Recent researches have shown that it is clear that Wnt pathway inhibitors can be used to prevent and treat colorectal cancer. OVOL2 is a colorectal tumor suppressor that blocks WNT signaling by promoting the recruitment of histone deacetylase 1 to the TCF4-β-catenin complex. Strategies to increase OVOL2 levels may be developed to reduce the progression and metastasis of colorectal tumors [272]. Cancer cells enhance their ability to invade by dedifferentiating and dissolving adhesions between cells. A key activator of this process is the ZEB1 transcription factor, which is induced in invading cancer cells through canonical Wnt signaling (β-catenin/TCF4).
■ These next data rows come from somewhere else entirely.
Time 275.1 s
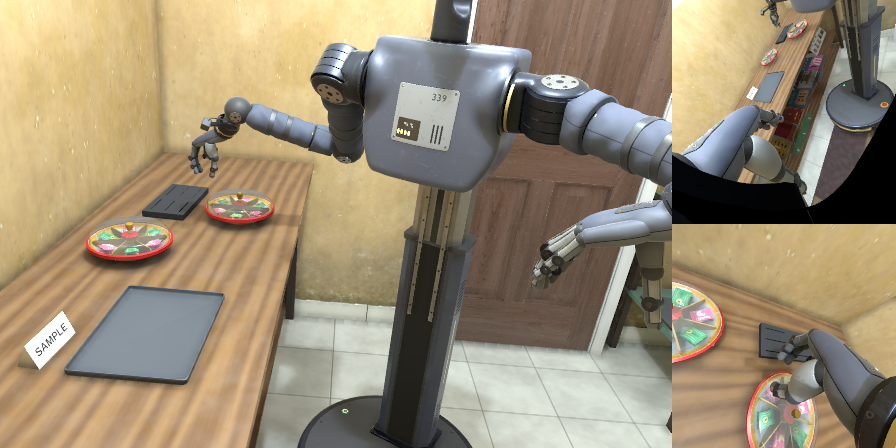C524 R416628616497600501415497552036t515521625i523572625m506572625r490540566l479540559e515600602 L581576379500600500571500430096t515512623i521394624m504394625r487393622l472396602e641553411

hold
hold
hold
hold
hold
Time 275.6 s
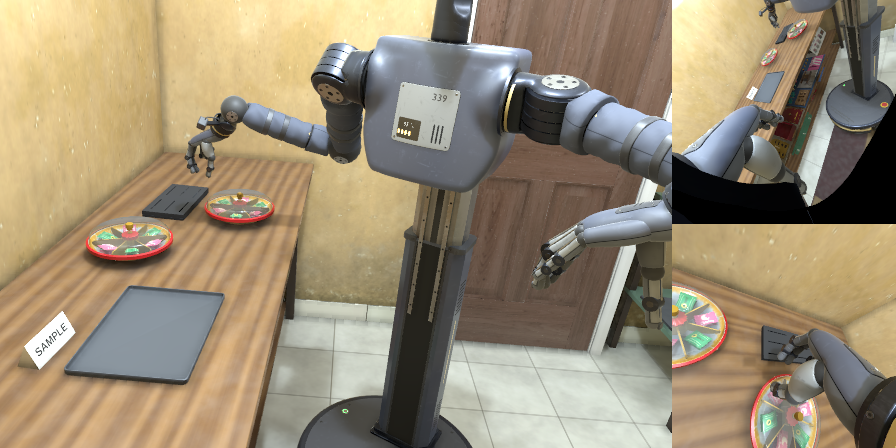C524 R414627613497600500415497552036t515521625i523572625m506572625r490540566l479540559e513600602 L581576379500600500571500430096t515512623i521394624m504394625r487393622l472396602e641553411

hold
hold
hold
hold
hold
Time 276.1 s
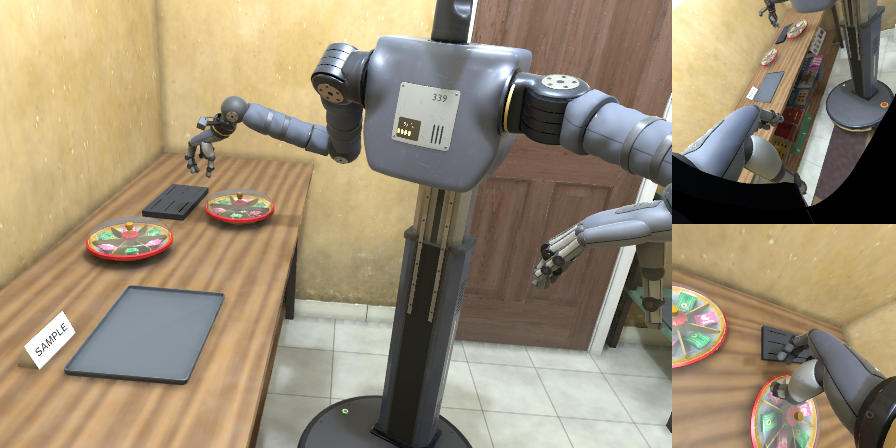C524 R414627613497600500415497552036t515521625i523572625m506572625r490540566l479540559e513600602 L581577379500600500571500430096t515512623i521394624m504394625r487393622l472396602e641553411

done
Tumor aggressiveness also requires proteolytic remodeling of the surrounding matrix. EB1 not only induces cancer cells with a motor dedifferentiation phenotype, but also promotes the invasion of colorectal cancer through the differential regulation of genes involved in matrix remodeling [273]. 5-Fluorouracil (5-FU) is still the first-line treatment for colorectal cancer (CRC). Although 5-FU initially shrinks the tumor mass, recurrence after chemotherapy is an obstacle to effective clinical results for CRC patients. The combination therapy of WNT inhibitor and 5-FU can effectively inhibit CSCs and reduce tumor regrowth after stopping treatment. Studies have shown that p53, as a key mediator of 5-FU-induced CSC activation through the WNT/β-catenin signaling pathway, can improve current 5-FU-based therapies for CRC patients [274].

Wnt signaling is directly related to cardio-cerebrovascular disease, lung disease, kidney disease, especially colorectal cancer. Finding pivotal targets linked to diseases and developing effective pathway inhibitors is crucial to index colorectal cancer.